TARDIS

bruitdepapier

Clac. La lourde clé rouillée a fait céder la serrure. La porte de l'écrin grince sur ses gonds. Un rayon de lumière pâle s'échappe par son entrebâillement. Dans mon TARDIS, je suis en sécurité hors du temps, blottie dans une douce tristesse désuète. Hors d'atteinte, telle une princesse dans son donjon, je me cache dans le penthouse oublié d'un hôtel haussmannien. Je suis au ciel, sous un dais en dentelle de fer et de verre. La vie y est toujours couleur de ciel, on y guette les nuages en forme de cœur, on s'y laisse bercer par l'éclat des étoiles et on y assiste au très privé spectacle d'ombres des oiseaux sur les sombres lattes du parquet ciré.

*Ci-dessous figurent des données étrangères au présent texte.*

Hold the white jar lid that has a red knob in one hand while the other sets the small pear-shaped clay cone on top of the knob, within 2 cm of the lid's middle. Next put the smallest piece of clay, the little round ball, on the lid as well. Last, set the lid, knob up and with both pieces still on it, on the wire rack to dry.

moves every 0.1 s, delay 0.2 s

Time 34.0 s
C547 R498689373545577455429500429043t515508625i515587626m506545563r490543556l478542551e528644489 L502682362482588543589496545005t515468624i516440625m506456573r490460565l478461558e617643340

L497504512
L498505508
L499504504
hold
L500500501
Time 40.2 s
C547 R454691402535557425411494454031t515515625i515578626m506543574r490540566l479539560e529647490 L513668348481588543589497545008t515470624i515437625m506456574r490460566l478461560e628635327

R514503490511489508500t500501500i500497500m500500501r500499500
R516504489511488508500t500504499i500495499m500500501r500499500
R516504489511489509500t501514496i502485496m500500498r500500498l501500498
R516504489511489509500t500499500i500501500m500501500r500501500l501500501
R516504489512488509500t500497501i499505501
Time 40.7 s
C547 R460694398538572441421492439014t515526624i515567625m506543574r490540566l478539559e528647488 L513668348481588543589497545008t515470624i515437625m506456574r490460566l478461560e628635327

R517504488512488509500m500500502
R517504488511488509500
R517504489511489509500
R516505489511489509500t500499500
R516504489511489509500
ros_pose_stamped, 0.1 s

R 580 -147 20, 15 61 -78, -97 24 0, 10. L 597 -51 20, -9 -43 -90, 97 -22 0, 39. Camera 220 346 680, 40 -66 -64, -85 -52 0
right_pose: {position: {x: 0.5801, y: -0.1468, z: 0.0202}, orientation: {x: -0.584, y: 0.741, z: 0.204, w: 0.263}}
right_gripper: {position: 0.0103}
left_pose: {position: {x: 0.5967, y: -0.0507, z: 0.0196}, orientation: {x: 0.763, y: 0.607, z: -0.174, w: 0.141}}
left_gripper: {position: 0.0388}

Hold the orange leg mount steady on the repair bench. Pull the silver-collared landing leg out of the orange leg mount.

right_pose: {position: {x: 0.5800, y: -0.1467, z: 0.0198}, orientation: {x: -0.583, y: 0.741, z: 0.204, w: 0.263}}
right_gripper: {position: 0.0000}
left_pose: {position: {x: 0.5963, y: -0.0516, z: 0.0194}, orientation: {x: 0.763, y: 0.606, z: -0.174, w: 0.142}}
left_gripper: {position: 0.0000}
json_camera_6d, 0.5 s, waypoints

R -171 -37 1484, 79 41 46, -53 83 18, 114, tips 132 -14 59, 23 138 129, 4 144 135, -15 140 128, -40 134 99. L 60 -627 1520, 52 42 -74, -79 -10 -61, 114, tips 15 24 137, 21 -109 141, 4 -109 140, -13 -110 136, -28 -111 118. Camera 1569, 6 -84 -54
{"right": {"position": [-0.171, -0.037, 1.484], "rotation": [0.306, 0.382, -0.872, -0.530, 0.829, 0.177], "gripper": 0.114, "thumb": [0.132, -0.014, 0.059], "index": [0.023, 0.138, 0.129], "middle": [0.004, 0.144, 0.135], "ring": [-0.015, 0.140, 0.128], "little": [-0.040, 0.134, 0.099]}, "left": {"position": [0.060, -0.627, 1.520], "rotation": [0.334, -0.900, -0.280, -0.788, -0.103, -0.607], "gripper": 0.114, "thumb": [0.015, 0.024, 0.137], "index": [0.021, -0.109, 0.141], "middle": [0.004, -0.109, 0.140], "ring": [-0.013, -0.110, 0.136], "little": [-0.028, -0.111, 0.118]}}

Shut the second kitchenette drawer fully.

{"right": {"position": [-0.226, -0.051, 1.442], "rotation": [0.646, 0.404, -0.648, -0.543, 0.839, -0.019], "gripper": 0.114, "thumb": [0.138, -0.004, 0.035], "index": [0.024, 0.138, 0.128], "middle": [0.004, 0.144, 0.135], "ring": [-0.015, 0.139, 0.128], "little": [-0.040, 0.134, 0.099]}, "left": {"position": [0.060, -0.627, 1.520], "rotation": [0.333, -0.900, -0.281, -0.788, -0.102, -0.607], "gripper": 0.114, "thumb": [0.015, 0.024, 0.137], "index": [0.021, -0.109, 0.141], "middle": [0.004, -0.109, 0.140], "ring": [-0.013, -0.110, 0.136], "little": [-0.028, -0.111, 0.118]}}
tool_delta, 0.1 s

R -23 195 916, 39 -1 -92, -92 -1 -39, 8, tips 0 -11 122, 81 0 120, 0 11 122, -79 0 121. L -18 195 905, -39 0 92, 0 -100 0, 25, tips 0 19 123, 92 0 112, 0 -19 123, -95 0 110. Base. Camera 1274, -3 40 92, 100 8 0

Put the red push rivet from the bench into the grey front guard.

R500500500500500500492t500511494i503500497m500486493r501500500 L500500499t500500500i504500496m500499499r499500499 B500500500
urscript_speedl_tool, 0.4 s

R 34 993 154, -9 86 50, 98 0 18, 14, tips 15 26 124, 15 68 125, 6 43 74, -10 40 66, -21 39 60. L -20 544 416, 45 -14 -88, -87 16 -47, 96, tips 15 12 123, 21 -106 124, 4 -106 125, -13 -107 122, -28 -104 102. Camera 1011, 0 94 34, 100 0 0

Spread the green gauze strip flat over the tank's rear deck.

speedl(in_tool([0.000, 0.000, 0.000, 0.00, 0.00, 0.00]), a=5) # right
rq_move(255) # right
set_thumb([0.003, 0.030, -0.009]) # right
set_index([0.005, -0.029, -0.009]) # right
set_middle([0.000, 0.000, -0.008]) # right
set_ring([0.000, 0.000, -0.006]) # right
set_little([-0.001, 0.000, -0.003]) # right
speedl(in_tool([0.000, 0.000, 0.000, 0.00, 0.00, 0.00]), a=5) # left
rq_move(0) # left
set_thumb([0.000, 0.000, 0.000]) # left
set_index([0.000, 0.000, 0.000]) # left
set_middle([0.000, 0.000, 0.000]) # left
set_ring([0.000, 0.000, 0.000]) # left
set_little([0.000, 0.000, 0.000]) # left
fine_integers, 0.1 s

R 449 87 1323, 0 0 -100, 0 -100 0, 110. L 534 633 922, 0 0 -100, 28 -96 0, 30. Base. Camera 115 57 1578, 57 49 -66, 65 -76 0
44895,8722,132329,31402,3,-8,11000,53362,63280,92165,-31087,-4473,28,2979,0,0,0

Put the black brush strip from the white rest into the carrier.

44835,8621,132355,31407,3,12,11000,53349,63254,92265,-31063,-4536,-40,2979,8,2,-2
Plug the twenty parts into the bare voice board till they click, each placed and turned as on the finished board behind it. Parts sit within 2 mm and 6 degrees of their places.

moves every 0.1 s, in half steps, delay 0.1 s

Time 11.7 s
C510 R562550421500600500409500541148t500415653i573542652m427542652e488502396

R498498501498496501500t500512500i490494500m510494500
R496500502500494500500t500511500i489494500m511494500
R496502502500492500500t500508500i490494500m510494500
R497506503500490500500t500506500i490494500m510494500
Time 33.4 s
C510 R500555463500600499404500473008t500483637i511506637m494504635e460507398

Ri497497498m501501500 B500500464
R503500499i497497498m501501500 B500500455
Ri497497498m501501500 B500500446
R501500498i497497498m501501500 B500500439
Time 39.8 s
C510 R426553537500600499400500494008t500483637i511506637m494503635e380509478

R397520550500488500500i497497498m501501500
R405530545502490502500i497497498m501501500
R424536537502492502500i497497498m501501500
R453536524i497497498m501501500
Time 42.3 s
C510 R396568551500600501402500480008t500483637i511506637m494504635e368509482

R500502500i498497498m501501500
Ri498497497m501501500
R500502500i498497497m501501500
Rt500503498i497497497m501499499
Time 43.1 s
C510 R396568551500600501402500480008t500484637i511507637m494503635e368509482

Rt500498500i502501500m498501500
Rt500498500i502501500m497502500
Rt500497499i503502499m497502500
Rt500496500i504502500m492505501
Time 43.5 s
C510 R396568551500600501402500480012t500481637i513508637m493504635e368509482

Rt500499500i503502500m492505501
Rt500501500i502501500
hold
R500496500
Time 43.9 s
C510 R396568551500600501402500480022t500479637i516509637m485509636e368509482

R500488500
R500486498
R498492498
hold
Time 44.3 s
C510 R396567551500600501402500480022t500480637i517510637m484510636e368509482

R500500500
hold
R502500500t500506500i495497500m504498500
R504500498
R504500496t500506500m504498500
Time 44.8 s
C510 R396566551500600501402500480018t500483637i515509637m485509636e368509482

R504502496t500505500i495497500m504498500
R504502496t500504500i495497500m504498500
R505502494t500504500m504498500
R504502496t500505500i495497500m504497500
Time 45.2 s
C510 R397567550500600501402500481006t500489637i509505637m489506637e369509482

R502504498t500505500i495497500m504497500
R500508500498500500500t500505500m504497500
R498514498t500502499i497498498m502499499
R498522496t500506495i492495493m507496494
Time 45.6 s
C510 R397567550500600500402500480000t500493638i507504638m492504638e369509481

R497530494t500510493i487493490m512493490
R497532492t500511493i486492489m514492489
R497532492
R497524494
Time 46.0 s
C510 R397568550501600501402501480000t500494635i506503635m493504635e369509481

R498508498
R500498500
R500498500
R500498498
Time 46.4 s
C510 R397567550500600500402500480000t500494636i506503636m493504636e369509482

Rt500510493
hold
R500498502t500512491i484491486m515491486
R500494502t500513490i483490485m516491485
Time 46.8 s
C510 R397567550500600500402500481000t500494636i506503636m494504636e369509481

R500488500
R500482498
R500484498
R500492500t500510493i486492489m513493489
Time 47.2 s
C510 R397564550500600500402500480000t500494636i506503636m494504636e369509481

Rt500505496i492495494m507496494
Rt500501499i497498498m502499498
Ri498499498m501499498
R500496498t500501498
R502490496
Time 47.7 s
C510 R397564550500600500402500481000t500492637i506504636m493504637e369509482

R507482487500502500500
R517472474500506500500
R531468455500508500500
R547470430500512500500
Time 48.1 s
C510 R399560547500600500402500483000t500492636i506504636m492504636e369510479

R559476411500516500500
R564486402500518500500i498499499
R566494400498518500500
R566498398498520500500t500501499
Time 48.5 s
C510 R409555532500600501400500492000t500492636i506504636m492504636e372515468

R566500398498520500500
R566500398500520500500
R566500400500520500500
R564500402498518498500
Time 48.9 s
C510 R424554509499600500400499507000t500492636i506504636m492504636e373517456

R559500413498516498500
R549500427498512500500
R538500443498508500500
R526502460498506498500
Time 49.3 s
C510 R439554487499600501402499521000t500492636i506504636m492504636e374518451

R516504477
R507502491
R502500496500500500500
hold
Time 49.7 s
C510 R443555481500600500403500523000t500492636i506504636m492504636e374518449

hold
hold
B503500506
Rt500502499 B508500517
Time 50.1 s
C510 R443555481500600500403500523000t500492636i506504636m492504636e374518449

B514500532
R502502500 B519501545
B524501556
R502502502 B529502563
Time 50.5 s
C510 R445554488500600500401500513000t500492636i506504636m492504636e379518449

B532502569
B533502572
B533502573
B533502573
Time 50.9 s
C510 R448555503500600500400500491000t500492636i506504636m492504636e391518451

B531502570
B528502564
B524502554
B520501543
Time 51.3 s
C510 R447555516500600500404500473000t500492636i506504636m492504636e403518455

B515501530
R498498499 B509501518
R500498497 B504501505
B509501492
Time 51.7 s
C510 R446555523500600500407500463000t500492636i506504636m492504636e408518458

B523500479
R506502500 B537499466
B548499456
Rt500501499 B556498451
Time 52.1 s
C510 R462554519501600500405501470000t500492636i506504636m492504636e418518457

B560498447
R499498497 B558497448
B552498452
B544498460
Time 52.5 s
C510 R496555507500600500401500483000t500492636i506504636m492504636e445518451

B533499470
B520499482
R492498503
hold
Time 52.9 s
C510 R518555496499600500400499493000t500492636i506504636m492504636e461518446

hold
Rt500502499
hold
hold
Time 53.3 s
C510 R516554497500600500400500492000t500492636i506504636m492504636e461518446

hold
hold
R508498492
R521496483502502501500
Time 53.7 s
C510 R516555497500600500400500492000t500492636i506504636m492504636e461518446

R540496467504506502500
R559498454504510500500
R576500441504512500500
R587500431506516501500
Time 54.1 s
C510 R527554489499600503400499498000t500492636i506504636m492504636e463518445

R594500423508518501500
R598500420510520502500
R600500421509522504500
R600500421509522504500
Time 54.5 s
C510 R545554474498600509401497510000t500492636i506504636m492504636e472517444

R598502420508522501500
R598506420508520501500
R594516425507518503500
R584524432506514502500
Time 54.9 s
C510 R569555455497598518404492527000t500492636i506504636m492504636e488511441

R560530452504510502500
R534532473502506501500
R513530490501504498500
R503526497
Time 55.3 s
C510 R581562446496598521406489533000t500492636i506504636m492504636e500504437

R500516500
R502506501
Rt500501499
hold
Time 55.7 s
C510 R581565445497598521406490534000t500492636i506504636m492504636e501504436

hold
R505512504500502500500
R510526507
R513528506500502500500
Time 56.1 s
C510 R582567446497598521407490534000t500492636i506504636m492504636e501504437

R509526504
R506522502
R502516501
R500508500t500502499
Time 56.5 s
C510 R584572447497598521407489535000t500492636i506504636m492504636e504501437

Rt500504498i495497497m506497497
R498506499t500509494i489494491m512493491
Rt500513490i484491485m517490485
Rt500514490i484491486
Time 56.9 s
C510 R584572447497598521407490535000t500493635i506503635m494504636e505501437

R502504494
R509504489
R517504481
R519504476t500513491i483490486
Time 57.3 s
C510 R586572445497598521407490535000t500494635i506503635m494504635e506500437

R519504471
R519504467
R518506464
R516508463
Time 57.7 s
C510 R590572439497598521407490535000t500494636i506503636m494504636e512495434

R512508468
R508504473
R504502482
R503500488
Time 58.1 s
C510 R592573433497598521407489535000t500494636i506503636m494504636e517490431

On peut danser sur ces planches, y donner un bal auquel on valserait sur les basses rebelles de rockbands obscurs, tournant en rond légèrement, puis violemment jusqu'à perdre l'équilibre, ou bien sautillerait bêtement sur les diamants des symphonies. Il faut pourtant prendre garde à ne pas renverser les mots illustres qui s'empilent, au creux des livres qui grimpent le long des murs blancs comme d'augustes branches de lierre. Ces volumes ont l'Eternité. Je les consulte comme de vieux sages aux barbes rêches emmêlées de poussière. Ils sont l'habit des murs, la toile sur laquelle j'aime à projeter des films surannés, aux images tachées. Dans un coin, il y a un jardin de plantes en pots de faïence, une jungle pour dames, délimitée par un rideau de velours rouge à galon doré. Derrière lui, mon théâtre des saveurs. Là, une myriade d'ustensiles bizarres, des tables et chaises de bistrot, des assiettes de porcelaine fêlées, des verres en cristal, des couverts en argent dépareillés. Ailleurs, perdu dans des voiles blancs, de mousseline ou de tulle, un grand matelas à même le sol perdu sous des draps immaculés et des oreillers en plumes de rêves. Ailleurs, l'asile de Narcisse, où une baignoire à pattes de lion est pudiquement dissimulée par une série de miroirs sur pied tournant le dos à la pièce principale. Clac. La porte se referme sur mon secret et m'enferme comme une poupée dans une boîte à musique.